Snowflake: Helping people in dictatorships bypass internet censorship from your couch
yuval bloch
This isn’t my usual type of post, and it’s certainly outside my area of expertise. However, after following the recent news from Iran, I found a tool that more people should know about, which allows us to help people whose voices are silenced by the government with almost no effort.
If you want to help immediately without reading the technical details, just leave this page open and enable the widget below it, which will act as a “bridge” for someone in a censored region as long as your tab is active:
Even better: You can install the Google Chrome Extension to help whenever your browser is open. In this post, I’ll explain what Snowflake is, how it works, and address the “suspicious” side of things—including why it’s safer than it looks and when you might want to avoid it.
The Problem: Whitelists and Blackouts
In the context of the 2025-2026 protests in Iran, the regime doesn’t always shut down the internet entirely. Instead, they use “Whitelists”—allowing only government-approved sites and blocking everything else.
To bypass this, people need to make their internet traffic look like something “normal” (like a video call). That is exactly what you are doing when you run the Snowflake widget or extension: you are lending your IP address as a “tunnel” for traffic to pass through.
For a deeper look at how this specifically helps in Iran, I recommend this Reset.org article.
Tor: “Pass the Parcel” Technology
Snowflake works with the Tor Network. Think of Tor like a game of Pass the Parcel:
- Each computer (node) receives a package, removes one layer of encryption, and passes it to the next.
- No single computer knows the whole path. One knows the sender, one knows the destination, and others just know the “middle.”
Because it provides total privacy, Tor is used by human rights activists and journalists—but also by criminals.
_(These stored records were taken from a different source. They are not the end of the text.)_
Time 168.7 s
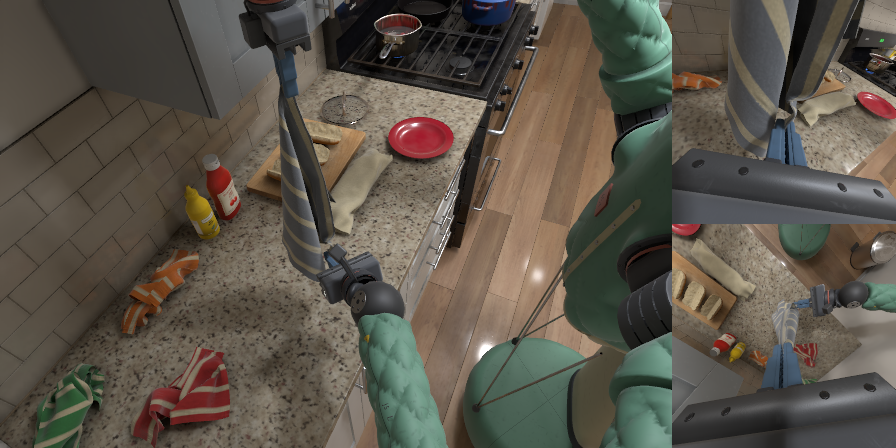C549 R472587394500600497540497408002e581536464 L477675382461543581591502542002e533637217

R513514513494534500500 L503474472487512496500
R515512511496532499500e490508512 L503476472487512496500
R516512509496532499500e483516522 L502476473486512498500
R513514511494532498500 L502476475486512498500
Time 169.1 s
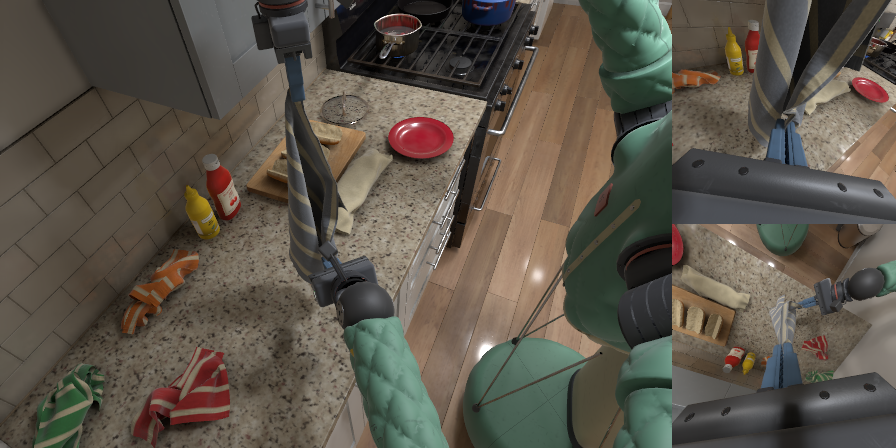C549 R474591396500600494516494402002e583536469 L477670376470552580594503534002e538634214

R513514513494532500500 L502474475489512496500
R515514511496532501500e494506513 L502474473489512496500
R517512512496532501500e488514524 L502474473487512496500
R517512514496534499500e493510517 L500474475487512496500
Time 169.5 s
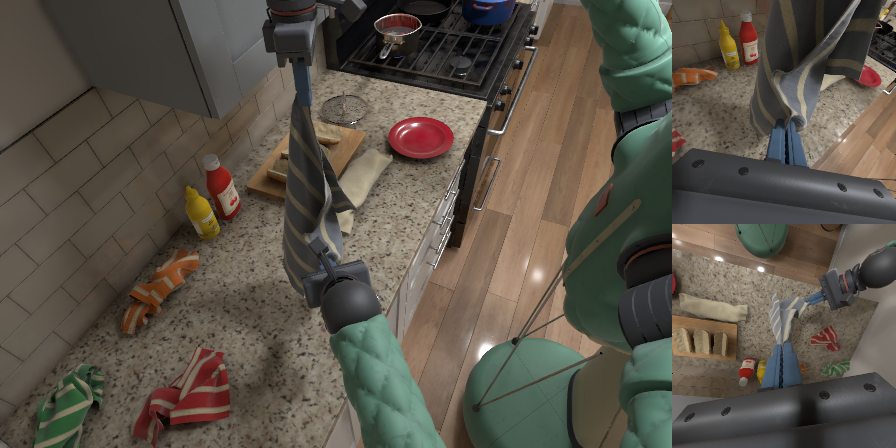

You have to decide if the “good” (freedom of speech) outweighs the “bad”. But supporting Snowflake is not exactly supporting Tor; it allows access to Tor specifically in censored countries. There, it is clearer that the good outweighs the bad.
Why do they need you?
Dictatorships are constantly playing “Whac-A-Mole.” As soon as they identify an IP address being used as a bridge, they block it. This is why numbers matter. If thousands of regular people like us act as temporary bridges, the regime simply cannot keep up. They can’t block the entire global internet.
Addressing the “Suspicion” (My Honest Take)
I was suspicious at first, too. Here is how I answered my own concerns:
- Can people break into my computer? No. The information passes through a secure tunnel; the user has no access to your files or your system.
- Will it look like I’m talking to “the enemy”? This was my biggest concern as an Israeli. If an Iranian user connects to me, my ISP sees a connection to Iran. However, in 2026, the Israeli security services are well aware of Snowflake. Unless you have a high-level security clearance or work for a defense company, being a “volunteer bridge” is recognized as a humanitarian act, not a security breach.
- Will I be linked to criminal activity? Because of the “Pass the Parcel” (Tor) architecture, your IP address is never the one that appears on the final website. You are the “entry,” not the “exit.”
- Can it be used for bad things? Yes. Any tool for freedom can be misused. But every source I’ve found suggests the benefit to suppressed civilians far outweighs the potential for misuse by criminals, who usually have much faster ways to hide their tracks anyway.
- Will the dictatorship target me? There are over 100,000 “Snowflakes” worldwide. Harming a random volunteer in another country is a waste of resources for them. They focus on blocking the technology, not the individuals.
Conclusion
If you believe that access to information is a human right, Snowflake is the easiest way to fight for it from your couch.